BioWorld International Correspondent
LONDON - The search is on for molecules to stimulate a brain enzyme that can prevent the formation of the toxic deposits that characterize Alzheimer's disease, following encouraging results in an animal model.
Rather than focusing on trying to break down the toxic amyloid b-peptides that lead to the formation of senile plaques in the brain, the strategy aims to prevent amyloid b-peptides from forming in the first place. The approach focuses on boosting the activity of an enzyme called a-secretase, which breaks down amyloid precursor proteins in such a way that amyloid b-peptides cannot form.
Falk Fahrenholz, director of the Institute of Biochemistry at the University of Mainz in Germany, told BioWorld International: "Our study shows that enhancing the expression or activity of a-secretase is a worthwhile approach to preventing the pathology of Alzheimer's disease."
The paper, by Rolf Postina and colleagues in Belgium and at the University of Mainz, is published in the May 17, 2004, issue of Journal of Clinical Investigation. Its title is "A disintegrin-metalloproteinase prevents amyloid plaque formation and hippocampal defects in an Alzheimer disease mouse model."
In a "Commentary" in the same issue, Stefan Lichtenthaler and Christian Haass at the Ludwig-Maximilians-Universitat in Munich, Germany, said the study provides "compelling evidence" that the proposed strategy might work. In their article - titled "Amyloid at the cutting edge: activation of a-secretase prevents amyloidogenesis in an Alzheimer disease mouse model" - they wrote, "The work by Fahrenholz and colleagues is a major step forward in exploring the therapeutic potential of a-secretase targeting."
Amyloid precursor protein is the substrate for three proteases.

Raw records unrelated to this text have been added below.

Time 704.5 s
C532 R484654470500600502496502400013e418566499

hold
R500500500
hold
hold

Two of those, called b-secretase and g-secretase, generate amyloid b-peptides when they break down amyloid precursor protein, and many research teams have focused on ways of interfering with those reactions. The third, a-secretase, also acts on amyloid precursor protein, but snips it in the middle of the section that goes to form the amyloid b-peptide.

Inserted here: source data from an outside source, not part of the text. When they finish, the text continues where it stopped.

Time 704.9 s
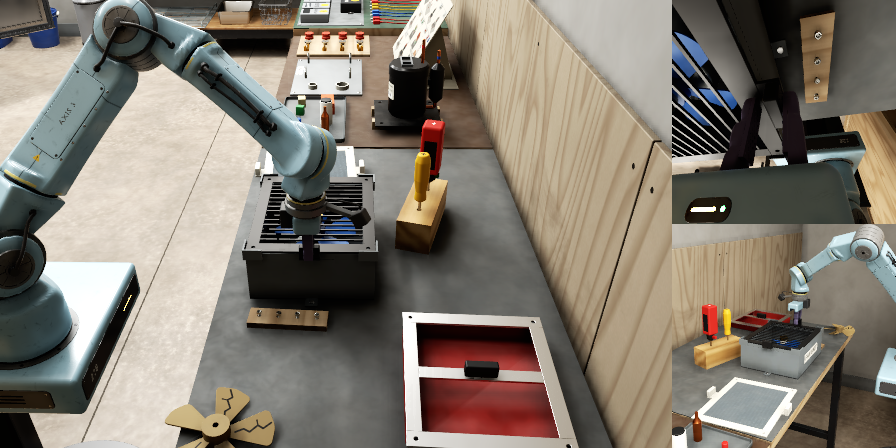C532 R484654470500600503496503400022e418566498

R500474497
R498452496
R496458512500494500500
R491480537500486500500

The old idea of activating a-secretase to ensure that amyloid precursor protein is broken down into harmless fragments, Lichtenthaler and Haass said, had been virtually forgotten until Fahrenholz and his colleagues decided to resurrect it.

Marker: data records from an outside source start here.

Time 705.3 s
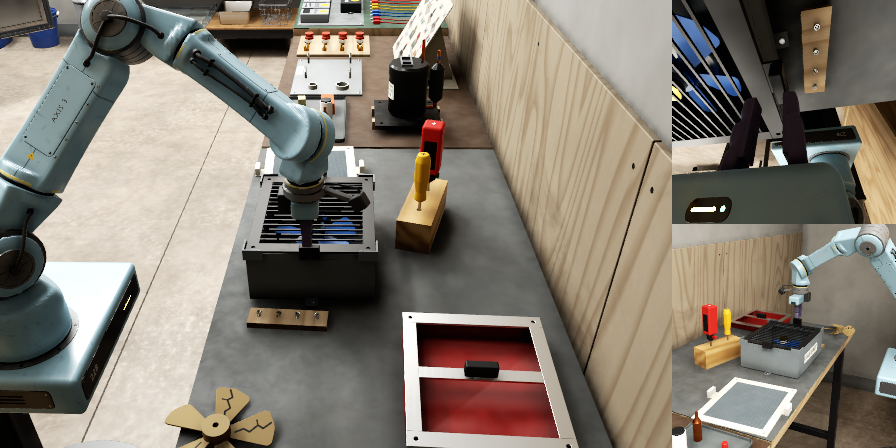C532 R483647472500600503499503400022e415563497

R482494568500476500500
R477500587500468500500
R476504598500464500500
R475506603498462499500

The previous work of the team had identified a member of the ADAM (a disintegrin and metalloproteinase) family, known as ADAM10, as an a-secretase. They also knew that ADAM10 was expressed in the brains of both mice and humans.
They set out to establish if overexpressing ADAM10 could increase the breakdown of amyloid precursor protein into harmless products, while at the same time decreasing levels of amyloid b-peptides and slowing the formation of amyloid plaques. They also were keen to see the effect of such changes on the symptoms of animals that provide a mouse model of Alzheimer's disease.
They developed two different strains of transgenic mice. The first overexpressed ADAM10 selectively in neurons. The second overexpressed a mutant form of ADAM10, which was unable to break down amyloid precursor protein.
Each of those strains was crossed with a mouse model of Alzheimer's disease, in which human amyloid precursor protein was overexpressed in neurons, leading to higher levels of amyloid b-peptides, amyloid plaques and memory deficits.
The first of those experiments showed that ADAM10 works as an a-secretase in vivo. The offspring of that cross had lower than normal levels of amyloid b-peptides in their brains, and the amyloid plaques that would be expected to be seen in the Alzheimer's disease mouse model were almost completely absent.
By contrast, breakdown of amyloid precursor protein was lower than normal in the offspring of the second cross, levels of amyloid b-peptides increased and both the number and size of amyloid plaques in the brains of those animals also increased.
Lichtenthaler and Haass concluded that perhaps the most important finding of the study was that it provided evidence that "overexpression of ADAM10 [also] alleviates the deficits in spatial learning and synaptic plasticity observed in the control animals, suggesting that an activation of a-secretase cleavage may also improve cognitive status in humans."
Fahrenholz and colleagues are looking for novel activators of a-secretases by screening libraries of low-molecular-weight compounds. "We are looking for certain neuropeptides that stimulate the a-secretase pathway, and neuropeptides for which receptors exist in brain areas involved in Alzheimer's disease," he said. "We have also cloned the promoter for ADAM10 and we are looking for activators of gene expression."
Lichtenthaler and Haass noted that to reproduce the results of the experiments in humans, it would be necessary to use gene therapy to overexpress ADAM10 in neurons. Fahrenholz said he and his group currently are working on a nonviral approach to gene therapy.